- Born: 10 April 1583 Robelmont, Duchy of Luxembourg
- Died: 6 January 1649 (aged 65) Leuven, Duchy of Brabant
- Education: University of Cologne
- Occupation: professor
- Writing career
- Language: Latin
- Period: Baroque
- Genre: Neo-Latin drama

= Nicolaus Vernulaeus =

Professor and playwright (1583–1649)

Nicolaus Vernulaeus (1583–1649) was a professor at the University of Leuven and an important Neo-Latin playwright.

==Life==
Nicolas de Vernulz (later Latinized Nicolaus Vernulaeus) was born at Robelmont, near Virton in the Duchy of Luxembourg, on 10 April 1583. He studied at the University of Cologne, matriculating in 1601 and graduating Master of Arts.
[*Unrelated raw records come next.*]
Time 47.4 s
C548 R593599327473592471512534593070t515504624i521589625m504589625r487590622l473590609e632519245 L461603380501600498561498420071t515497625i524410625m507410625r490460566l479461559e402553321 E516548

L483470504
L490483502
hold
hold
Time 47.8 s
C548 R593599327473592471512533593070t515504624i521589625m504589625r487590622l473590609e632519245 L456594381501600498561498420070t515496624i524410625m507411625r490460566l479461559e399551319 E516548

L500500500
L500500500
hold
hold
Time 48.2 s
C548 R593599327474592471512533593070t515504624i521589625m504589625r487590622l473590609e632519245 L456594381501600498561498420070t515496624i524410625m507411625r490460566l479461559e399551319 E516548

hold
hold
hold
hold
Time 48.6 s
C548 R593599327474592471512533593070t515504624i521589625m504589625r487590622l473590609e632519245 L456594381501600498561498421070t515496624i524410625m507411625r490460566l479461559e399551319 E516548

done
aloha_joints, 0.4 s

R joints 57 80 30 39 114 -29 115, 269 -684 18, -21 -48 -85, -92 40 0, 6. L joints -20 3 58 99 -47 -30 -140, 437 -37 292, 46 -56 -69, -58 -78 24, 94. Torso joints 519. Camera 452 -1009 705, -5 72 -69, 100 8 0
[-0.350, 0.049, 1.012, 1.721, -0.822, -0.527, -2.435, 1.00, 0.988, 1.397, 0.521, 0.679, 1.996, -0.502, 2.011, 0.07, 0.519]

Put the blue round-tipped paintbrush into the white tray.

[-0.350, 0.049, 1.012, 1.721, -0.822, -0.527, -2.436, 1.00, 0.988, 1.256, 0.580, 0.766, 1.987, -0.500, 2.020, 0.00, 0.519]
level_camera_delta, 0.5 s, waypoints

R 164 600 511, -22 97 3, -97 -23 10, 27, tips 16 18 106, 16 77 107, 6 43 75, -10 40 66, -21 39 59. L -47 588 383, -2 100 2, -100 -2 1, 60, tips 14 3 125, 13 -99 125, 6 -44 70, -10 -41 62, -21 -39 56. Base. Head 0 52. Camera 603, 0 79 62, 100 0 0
In 1610 he succeeded Jean-Baptiste Gramaye as public professor of eloquence at the University of Leuven.

In 1618 he took the degree of Licentiate of Sacred Theology in Leuven, and in 1619 became the first president of the newly opened Luxembourg College at the university. In 1646 he succeeded Erycius Puteanus as Professor of Latin at the Collegium Trilingue and was named councillor and imperial historiographer to Ferdinand III.

He died in Leuven on 6 January 1649.

==Works==
===Plays===
- Gorcomienses sive fidei exilium, tragoedia (Cologne, 1610)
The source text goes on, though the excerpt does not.